The inspiration for Meyer's work came, not from within mathematics, but from the oil industry. In the 1980s the French engineer Jean Morlet wondered how to best use seismic data to find oil: if you send vibrations into the ground, how can you use their echo to figure out where the oil is hiding? Morlet, together with the physicist Alex Grossmann, came up with a way of analysing the signals, and also coined the term "wavelet", but the oil industry wasn't interested. Morlet's method wasn't used, but it was published in a scientific journal.

This is a sine wave. It extends indefinitely to the left and right. Since sine waves are related to cosine, this could also be seen as a representation of a cosine wave.

Meyer came across Morlet's results and spotted their potential.

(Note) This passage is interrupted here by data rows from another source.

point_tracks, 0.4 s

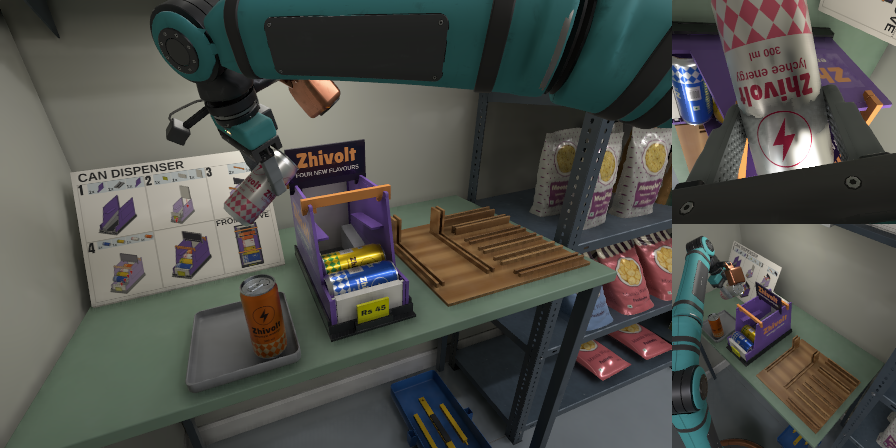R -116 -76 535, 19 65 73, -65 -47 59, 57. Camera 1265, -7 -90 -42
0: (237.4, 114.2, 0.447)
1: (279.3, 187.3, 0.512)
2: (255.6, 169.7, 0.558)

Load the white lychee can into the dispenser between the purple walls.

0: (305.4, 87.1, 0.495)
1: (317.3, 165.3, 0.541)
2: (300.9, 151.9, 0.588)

Mathematicians and engineers already had a powerful tool for analysing and processing certain types of information. Fourier analysis, as it's called, is best explained using sound as an example. The sound of the middle A on a tuning fork is represented by a perfect sine wave, such as the one seen on the left. Other sounds, like that of a violin playing the same note, are more complicated. However, it turns out that any periodic sound, in fact any type of periodic signal, can be decomposed into a sum of sine and cosine waves of different frequencies. This enables you to do a whole range of things. For example, it enables you to manipulate the different frequencies of a sound individually, or to "clean it up" by removing interfering noise. (You can read more about Fourier analysis on Plus.)

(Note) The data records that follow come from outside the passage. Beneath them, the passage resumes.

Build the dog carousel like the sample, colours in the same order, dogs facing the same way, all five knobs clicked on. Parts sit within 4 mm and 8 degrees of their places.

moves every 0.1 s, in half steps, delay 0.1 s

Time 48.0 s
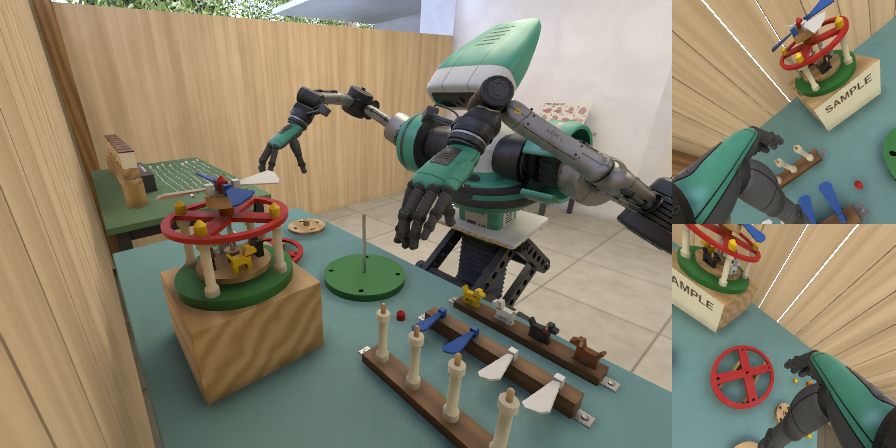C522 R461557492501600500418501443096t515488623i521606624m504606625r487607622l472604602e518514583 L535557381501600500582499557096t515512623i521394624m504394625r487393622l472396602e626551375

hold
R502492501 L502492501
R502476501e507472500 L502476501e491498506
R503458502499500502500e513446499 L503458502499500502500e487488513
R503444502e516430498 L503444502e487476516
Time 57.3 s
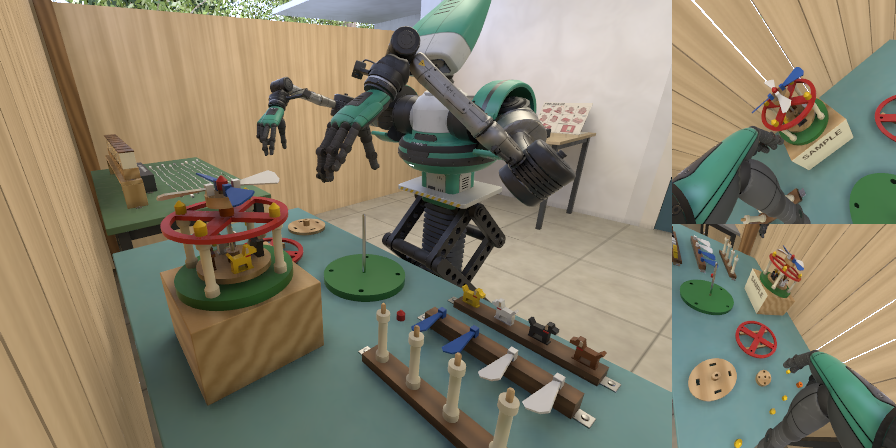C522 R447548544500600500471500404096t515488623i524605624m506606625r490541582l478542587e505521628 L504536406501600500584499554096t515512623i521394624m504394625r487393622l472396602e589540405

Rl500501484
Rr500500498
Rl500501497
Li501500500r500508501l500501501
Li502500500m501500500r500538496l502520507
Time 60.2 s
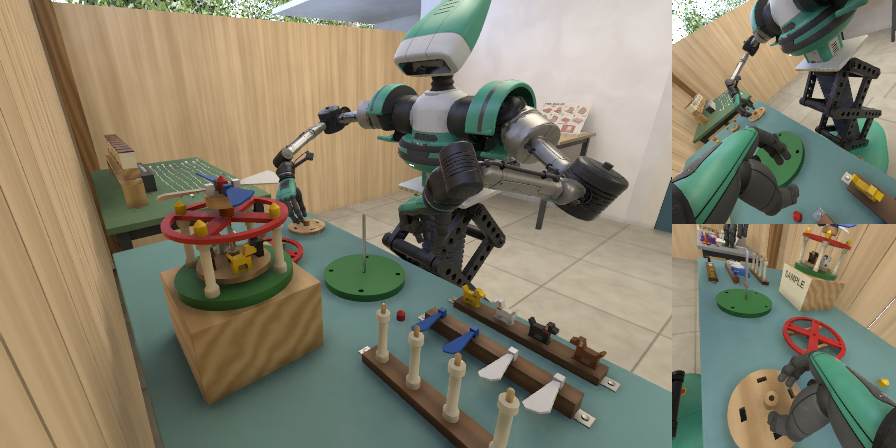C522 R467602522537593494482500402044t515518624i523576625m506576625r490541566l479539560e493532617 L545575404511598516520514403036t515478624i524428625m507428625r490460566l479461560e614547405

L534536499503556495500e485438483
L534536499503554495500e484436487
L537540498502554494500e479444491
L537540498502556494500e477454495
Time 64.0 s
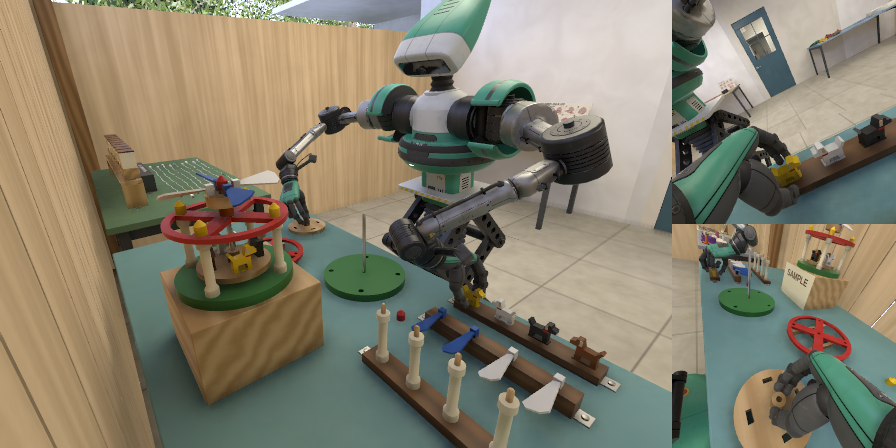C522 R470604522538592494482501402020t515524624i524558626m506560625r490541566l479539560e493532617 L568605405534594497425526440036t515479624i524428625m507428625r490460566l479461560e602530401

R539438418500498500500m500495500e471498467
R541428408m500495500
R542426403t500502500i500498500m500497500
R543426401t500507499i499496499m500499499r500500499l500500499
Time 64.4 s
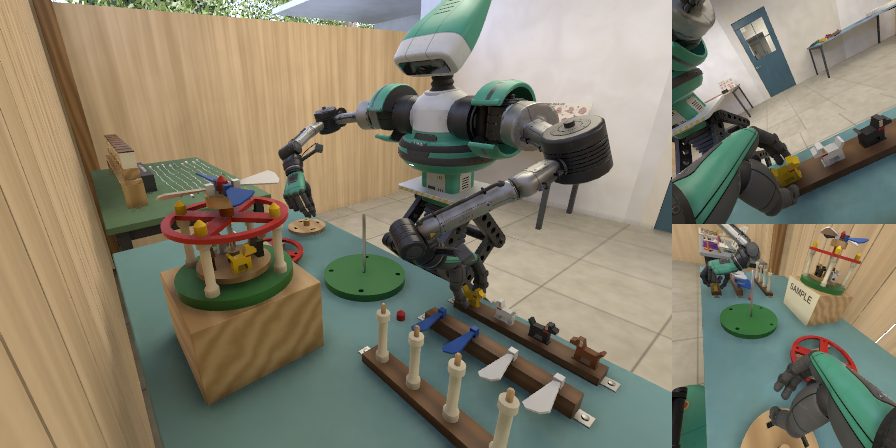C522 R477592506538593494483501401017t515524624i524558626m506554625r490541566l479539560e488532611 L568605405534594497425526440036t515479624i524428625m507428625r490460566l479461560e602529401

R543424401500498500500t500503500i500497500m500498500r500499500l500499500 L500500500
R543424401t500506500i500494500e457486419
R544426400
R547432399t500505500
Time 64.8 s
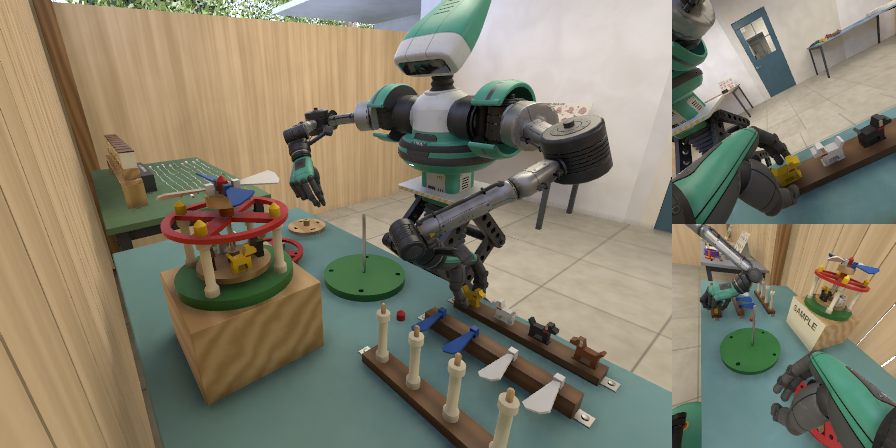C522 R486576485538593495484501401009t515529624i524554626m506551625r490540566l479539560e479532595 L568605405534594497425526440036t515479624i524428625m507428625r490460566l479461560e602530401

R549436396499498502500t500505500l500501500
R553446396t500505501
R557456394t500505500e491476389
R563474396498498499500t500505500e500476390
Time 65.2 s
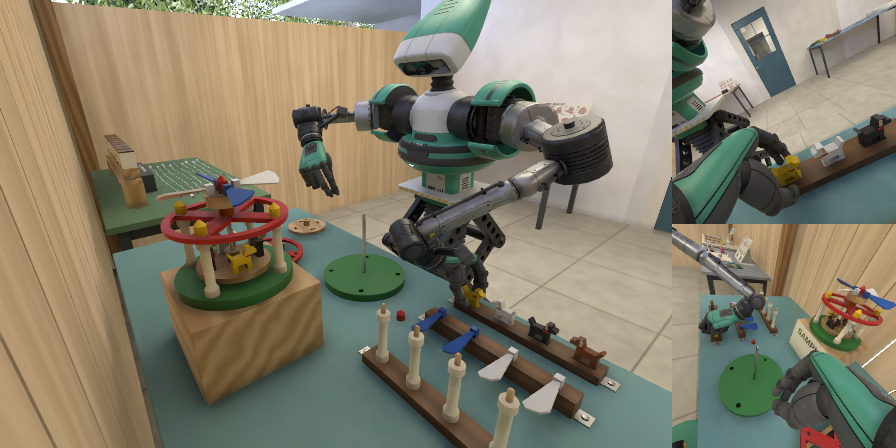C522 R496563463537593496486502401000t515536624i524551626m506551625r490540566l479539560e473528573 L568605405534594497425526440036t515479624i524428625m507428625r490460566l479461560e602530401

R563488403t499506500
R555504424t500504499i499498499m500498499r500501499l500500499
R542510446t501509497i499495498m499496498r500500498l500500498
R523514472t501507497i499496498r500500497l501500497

The function f varies in time – representing a sound wave. The Fourier transform process takes f and decomposes it into its constituent sine waves, with particular frequencies and amplitudes. The Fourier transform is represented as spikes in the frequency domain, the height of the spike showing the amplitude of the wave of that frequency.

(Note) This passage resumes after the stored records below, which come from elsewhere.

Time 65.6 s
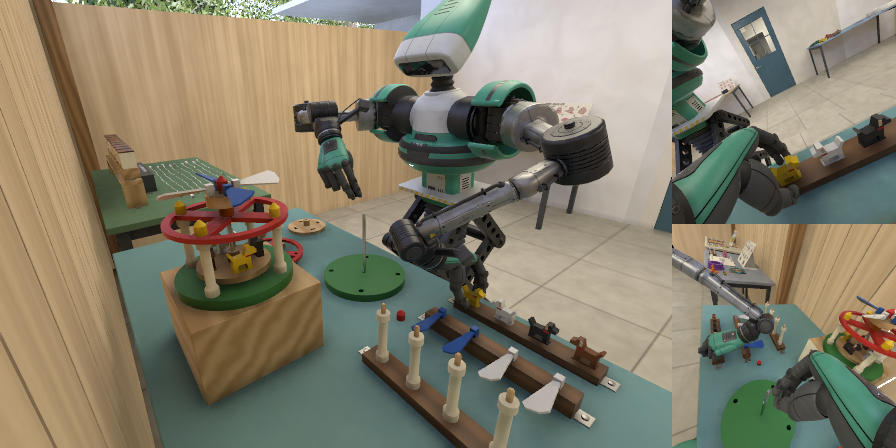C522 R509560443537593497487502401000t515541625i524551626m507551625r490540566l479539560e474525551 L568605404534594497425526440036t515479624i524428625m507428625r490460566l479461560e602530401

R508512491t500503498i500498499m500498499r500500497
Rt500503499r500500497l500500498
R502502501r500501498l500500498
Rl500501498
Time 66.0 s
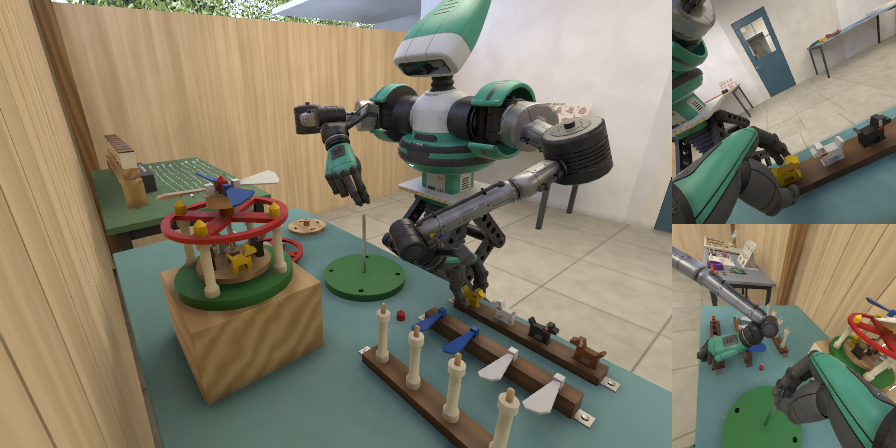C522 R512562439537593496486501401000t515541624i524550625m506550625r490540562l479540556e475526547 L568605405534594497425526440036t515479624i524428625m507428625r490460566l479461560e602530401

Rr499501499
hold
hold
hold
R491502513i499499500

Fourier analysis is a versatile tool. It can also be used to analyse and process images and other types of information. However, it does come with a limitation: because the basic components — the sine and cosine waves — are periodic, Fourier analysis works best for repeating signals. It's not so good on non-periodic signals, which contain blips and spikes and all sorts of other irregular features. An endlessly undulating wave is no good at localising a unique feature such as a spike. Unfortunately for Fourier analysis, most real-life phenomena, from the sound of speech to seismic data, fall in the non-periodic category.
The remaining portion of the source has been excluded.